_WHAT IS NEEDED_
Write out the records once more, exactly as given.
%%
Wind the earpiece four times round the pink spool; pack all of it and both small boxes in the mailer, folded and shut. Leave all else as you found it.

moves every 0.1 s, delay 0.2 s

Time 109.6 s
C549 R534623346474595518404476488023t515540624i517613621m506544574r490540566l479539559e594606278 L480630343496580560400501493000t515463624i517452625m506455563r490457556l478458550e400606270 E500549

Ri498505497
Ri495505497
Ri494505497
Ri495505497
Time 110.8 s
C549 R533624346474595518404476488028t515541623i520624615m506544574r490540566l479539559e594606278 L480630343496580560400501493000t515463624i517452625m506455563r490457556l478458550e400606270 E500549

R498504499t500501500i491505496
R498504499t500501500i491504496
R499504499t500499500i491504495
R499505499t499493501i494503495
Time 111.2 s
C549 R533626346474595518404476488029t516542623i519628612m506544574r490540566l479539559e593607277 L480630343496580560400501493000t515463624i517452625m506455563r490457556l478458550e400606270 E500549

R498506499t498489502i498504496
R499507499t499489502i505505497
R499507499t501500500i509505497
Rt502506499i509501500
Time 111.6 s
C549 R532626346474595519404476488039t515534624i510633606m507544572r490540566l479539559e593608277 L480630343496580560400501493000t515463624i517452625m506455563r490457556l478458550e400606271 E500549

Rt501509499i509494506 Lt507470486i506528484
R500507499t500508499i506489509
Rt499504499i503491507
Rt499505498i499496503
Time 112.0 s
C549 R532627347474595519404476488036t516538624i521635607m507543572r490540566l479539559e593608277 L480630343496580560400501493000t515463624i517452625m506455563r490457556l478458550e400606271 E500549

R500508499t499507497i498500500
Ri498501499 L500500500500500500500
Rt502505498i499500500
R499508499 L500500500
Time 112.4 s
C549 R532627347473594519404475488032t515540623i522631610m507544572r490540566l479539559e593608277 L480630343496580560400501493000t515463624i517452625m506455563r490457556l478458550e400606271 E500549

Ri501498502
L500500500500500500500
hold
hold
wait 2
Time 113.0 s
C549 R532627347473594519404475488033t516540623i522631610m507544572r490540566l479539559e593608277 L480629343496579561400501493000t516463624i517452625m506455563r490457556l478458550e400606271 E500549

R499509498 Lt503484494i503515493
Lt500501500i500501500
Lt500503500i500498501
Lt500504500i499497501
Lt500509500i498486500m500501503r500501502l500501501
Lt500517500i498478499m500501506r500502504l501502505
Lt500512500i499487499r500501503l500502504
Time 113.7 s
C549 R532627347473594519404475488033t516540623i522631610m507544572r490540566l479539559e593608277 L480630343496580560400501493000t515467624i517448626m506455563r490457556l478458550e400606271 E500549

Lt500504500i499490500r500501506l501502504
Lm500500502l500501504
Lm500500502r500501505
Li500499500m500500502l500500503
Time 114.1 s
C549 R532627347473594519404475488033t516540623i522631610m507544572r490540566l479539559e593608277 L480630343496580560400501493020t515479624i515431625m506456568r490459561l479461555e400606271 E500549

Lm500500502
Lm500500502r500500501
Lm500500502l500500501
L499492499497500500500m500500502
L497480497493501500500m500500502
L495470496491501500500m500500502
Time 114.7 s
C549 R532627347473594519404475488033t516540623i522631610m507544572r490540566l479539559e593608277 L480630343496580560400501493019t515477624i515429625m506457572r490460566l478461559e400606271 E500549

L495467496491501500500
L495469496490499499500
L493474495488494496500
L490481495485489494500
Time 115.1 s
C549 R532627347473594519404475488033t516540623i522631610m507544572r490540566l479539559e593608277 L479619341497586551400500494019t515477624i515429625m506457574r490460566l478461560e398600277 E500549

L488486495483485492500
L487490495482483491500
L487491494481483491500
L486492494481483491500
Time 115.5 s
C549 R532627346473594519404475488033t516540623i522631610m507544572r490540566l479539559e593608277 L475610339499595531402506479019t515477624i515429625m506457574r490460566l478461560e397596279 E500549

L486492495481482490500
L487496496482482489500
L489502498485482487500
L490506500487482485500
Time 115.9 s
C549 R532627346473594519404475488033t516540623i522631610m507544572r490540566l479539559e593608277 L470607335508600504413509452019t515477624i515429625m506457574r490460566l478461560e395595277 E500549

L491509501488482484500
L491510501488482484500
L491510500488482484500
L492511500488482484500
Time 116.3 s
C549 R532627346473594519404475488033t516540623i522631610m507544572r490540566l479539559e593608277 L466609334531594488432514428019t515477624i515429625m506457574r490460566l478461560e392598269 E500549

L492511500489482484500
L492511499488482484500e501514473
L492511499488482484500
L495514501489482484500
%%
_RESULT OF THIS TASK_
Wind the earpiece four times round the pink spool; pack all of it and both small boxes in the mailer, folded and shut. Leave all else as you found it.

moves every 0.1 s, delay 0.2 s

Time 109.6 s
C549 R534623346474595518404476488023t515540624i517613621m506544574r490540566l479539559e594606278 L480630343496580560400501493000t515463624i517452625m506455563r490457556l478458550e400606270 E500549

Ri498505497
Ri495505497
Ri494505497
Ri495505497
Time 110.8 s
C549 R533624346474595518404476488028t515541623i520624615m506544574r490540566l479539559e594606278 L480630343496580560400501493000t515463624i517452625m506455563r490457556l478458550e400606270 E500549

R498504499t500501500i491505496
R498504499t500501500i491504496
R499504499t500499500i491504495
R499505499t499493501i494503495
Time 111.2 s
C549 R533626346474595518404476488029t516542623i519628612m506544574r490540566l479539559e593607277 L480630343496580560400501493000t515463624i517452625m506455563r490457556l478458550e400606270 E500549

R498506499t498489502i498504496
R499507499t499489502i505505497
R499507499t501500500i509505497
Rt502506499i509501500
Time 111.6 s
C549 R532626346474595519404476488039t515534624i510633606m507544572r490540566l479539559e593608277 L480630343496580560400501493000t515463624i517452625m506455563r490457556l478458550e400606271 E500549

Rt501509499i509494506 Lt507470486i506528484
R500507499t500508499i506489509
Rt499504499i503491507
Rt499505498i499496503
Time 112.0 s
C549 R532627347474595519404476488036t516538624i521635607m507543572r490540566l479539559e593608277 L480630343496580560400501493000t515463624i517452625m506455563r490457556l478458550e400606271 E500549

R500508499t499507497i498500500
Ri498501499 L500500500500500500500
Rt502505498i499500500
R499508499 L500500500
Time 112.4 s
C549 R532627347473594519404475488032t515540623i522631610m507544572r490540566l479539559e593608277 L480630343496580560400501493000t515463624i517452625m506455563r490457556l478458550e400606271 E500549

Ri501498502
L500500500500500500500
hold
hold
wait 2
Time 113.0 s
C549 R532627347473594519404475488033t516540623i522631610m507544572r490540566l479539559e593608277 L480629343496579561400501493000t516463624i517452625m506455563r490457556l478458550e400606271 E500549

R499509498 Lt503484494i503515493
Lt500501500i500501500
Lt500503500i500498501
Lt500504500i499497501
Lt500509500i498486500m500501503r500501502l500501501
Lt500517500i498478499m500501506r500502504l501502505
Lt500512500i499487499r500501503l500502504
Time 113.7 s
C549 R532627347473594519404475488033t516540623i522631610m507544572r490540566l479539559e593608277 L480630343496580560400501493000t515467624i517448626m506455563r490457556l478458550e400606271 E500549

Lt500504500i499490500r500501506l501502504
Lm500500502l500501504
Lm500500502r500501505
Li500499500m500500502l500500503
Time 114.1 s
C549 R532627347473594519404475488033t516540623i522631610m507544572r490540566l479539559e593608277 L480630343496580560400501493020t515479624i515431625m506456568r490459561l479461555e400606271 E500549

Lm500500502
Lm500500502r500500501
Lm500500502l500500501
L499492499497500500500m500500502
L497480497493501500500m500500502
L495470496491501500500m500500502
Time 114.7 s
C549 R532627347473594519404475488033t516540623i522631610m507544572r490540566l479539559e593608277 L480630343496580560400501493019t515477624i515429625m506457572r490460566l478461559e400606271 E500549

L495467496491501500500
L495469496490499499500
L493474495488494496500
L490481495485489494500
Time 115.1 s
C549 R532627347473594519404475488033t516540623i522631610m507544572r490540566l479539559e593608277 L479619341497586551400500494019t515477624i515429625m506457574r490460566l478461560e398600277 E500549

L488486495483485492500
L487490495482483491500
L487491494481483491500
L486492494481483491500
Time 115.5 s
C549 R532627346473594519404475488033t516540623i522631610m507544572r490540566l479539559e593608277 L475610339499595531402506479019t515477624i515429625m506457574r490460566l478461560e397596279 E500549

L486492495481482490500
L487496496482482489500
L489502498485482487500
L490506500487482485500
Time 115.9 s
C549 R532627346473594519404475488033t516540623i522631610m507544572r490540566l479539559e593608277 L470607335508600504413509452019t515477624i515429625m506457574r490460566l478461560e395595277 E500549

L491509501488482484500
L491510501488482484500
L491510500488482484500
L492511500488482484500
Time 116.3 s
C549 R532627346473594519404475488033t516540623i522631610m507544572r490540566l479539559e593608277 L466609334531594488432514428019t515477624i515429625m506457574r490460566l478461560e392598269 E500549

L492511500489482484500
L492511499488482484500e501514473
L492511499488482484500
L495514501489482484500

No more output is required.